No one cares about this stuff but techies/Lemmy. Regular people don't care, like at all. They know tech companies do this stuff but if convenience>privacy, most people take the former every time to make life easier. Data privacy is not a tangeable thing in most people's minds.
There would have to be some sort of cataslismic event to wake people up enough for people to do anything meaningful. I don't know what that would be, but I hope someone figures that out sooner rather than later.
I don't think some mass "waking up" event is going to occur, but every time another headline about it shows up, it gets more difficult to ignore or not care about it. and every time someone who's on the fence about the issue will pay more attention to it, and perhaps use the offending platform less. baby steps.
everytime I tell someone there are alternatives to using Google/Apple/etc their response is, "but it's just so easy". I guess you can cal my view of that jaded, but people really don't care? I mean I'm not trying to be defeatest at all, it's just trying to accurately appraise people's apathy to apply a proper resolution to the problem.
The solution has to make it "easy" for people because that is what they expect of technology now.
Honestly I'm too apathetic to care if what you're saying is accurate or not. I am asking what are you trying to accomplish by convincing apathetic people they're apathetic?
Oh you can't change apathy really. I was just suggesting if privacy friendly tech (ie: Linux) is to go mainstream, that it would have to be "easier" than what is currently out there to gain mainstream popularity.
Desktop linux is almost there, but the general population mostly uses mobile devices now, and phone Linux seems to be a dying prospect.
I don't think this is true. Most people do care, in my anecdotal experience. I am not in tech circles. It is not a niche thing to be concerned about these days.
Eh, most do care, they just don't do anything about it. My siblings and brothers don't like that companies like Google and Facebook harvest so much data, yet they continue using them.
So whether people care isn't a particularly interesting question, I'm more interested in what people are willing to do about it. Will they change what services they use? Would they change who they vote for (if a party actually prioritized privacy)? How much are they willing to pay to not have data harvested? And so on. Those are interesting questions.
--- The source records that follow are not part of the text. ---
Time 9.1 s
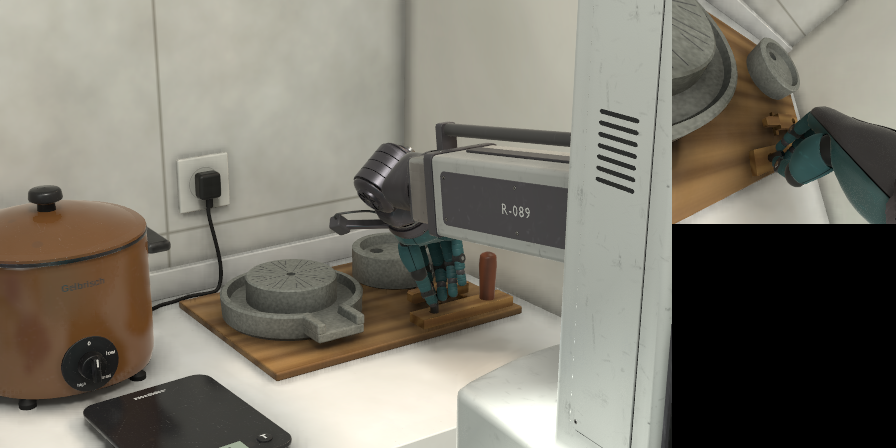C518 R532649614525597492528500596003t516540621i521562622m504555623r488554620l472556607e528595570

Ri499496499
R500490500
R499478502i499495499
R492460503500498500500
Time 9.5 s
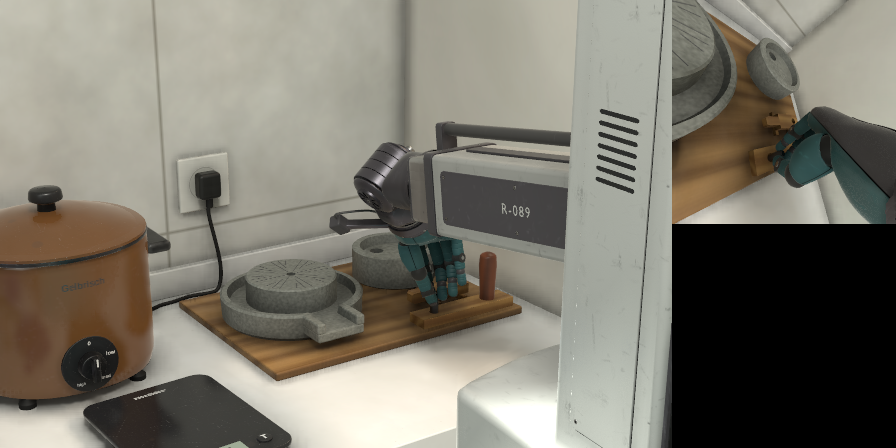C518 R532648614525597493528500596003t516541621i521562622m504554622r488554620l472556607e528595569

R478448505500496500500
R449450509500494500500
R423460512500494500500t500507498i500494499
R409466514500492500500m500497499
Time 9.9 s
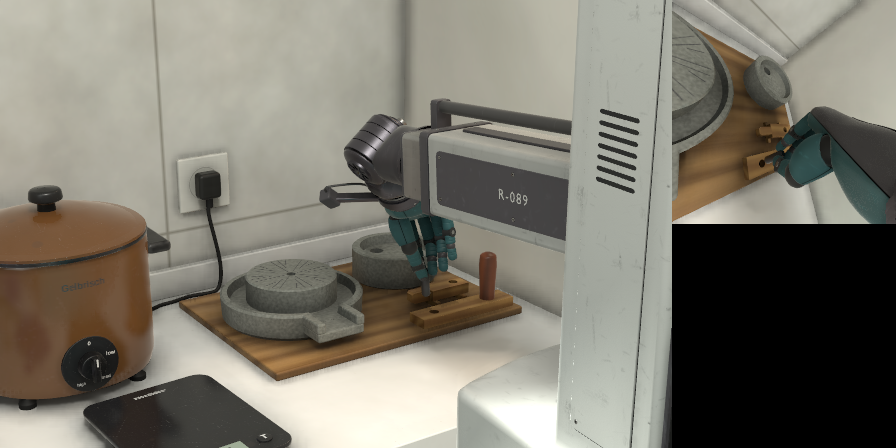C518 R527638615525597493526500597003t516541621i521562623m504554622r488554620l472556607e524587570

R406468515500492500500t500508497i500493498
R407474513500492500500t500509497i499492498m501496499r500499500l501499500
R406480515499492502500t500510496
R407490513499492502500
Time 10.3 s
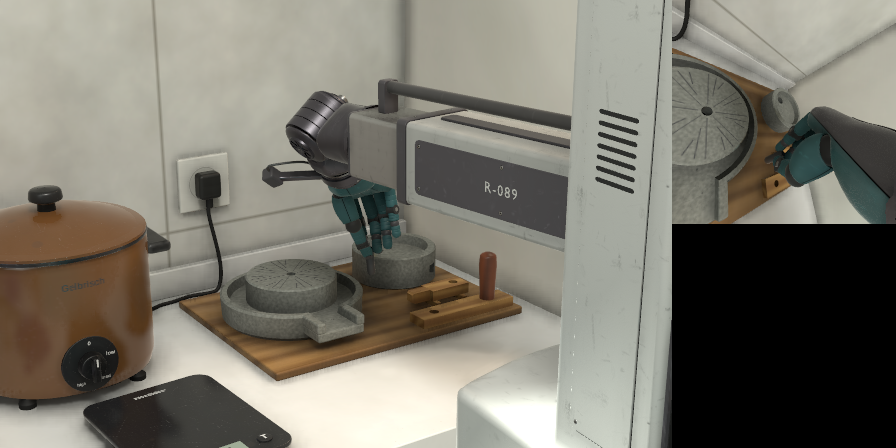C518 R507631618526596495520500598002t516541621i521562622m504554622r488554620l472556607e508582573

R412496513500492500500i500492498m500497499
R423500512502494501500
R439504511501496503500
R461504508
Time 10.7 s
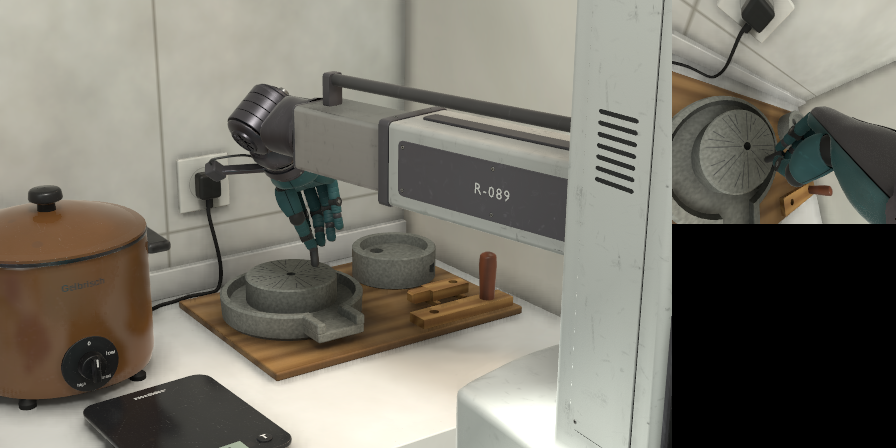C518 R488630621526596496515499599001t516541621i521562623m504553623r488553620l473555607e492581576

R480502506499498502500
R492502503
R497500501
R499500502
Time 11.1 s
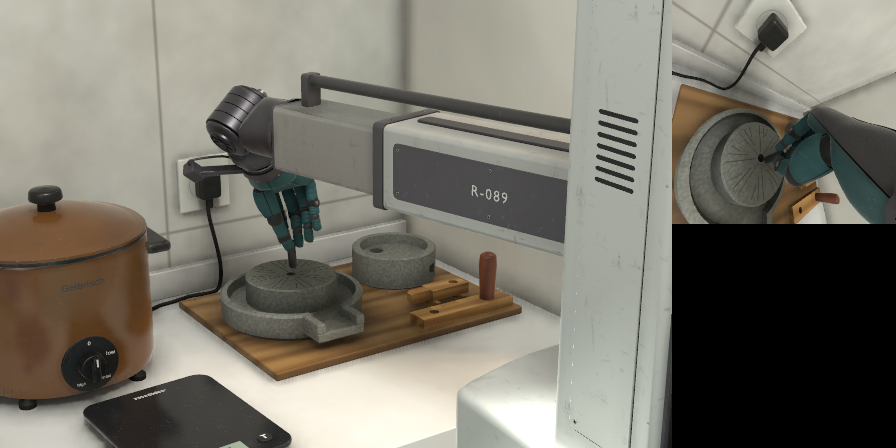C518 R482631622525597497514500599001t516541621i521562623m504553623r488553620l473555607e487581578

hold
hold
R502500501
Disagree. I think everyone deserves a reasonable degree of privacy and interoperability and choice as a protected right, within the markets and services we already have.
I agree with that as well, I just don't think the average person puts that at the top of their voting priorities, and as such, the major candidates don't say anything about privacy when running for office.
I feel like positioning the 'average person' as always disengaged or never doing enough reads more like an attempt to define in/out groups than a genuine effort to actually do anything about the problem.
Understanding the average person (or rather, the mode of the population on a given topic) helps to craft a strategy. If the average person doesn't prioritize privacy, the solution probably isn't to run a big campaign around a privacy bill, but to attack the issue of privacy at the fringes on things the average person does care about (e.g. right to repair for farmers, cars, and consumer devices; even abortion). You can point to privacy as being the main, underlying theme here, but focus the energy on things that actually have a chance of success.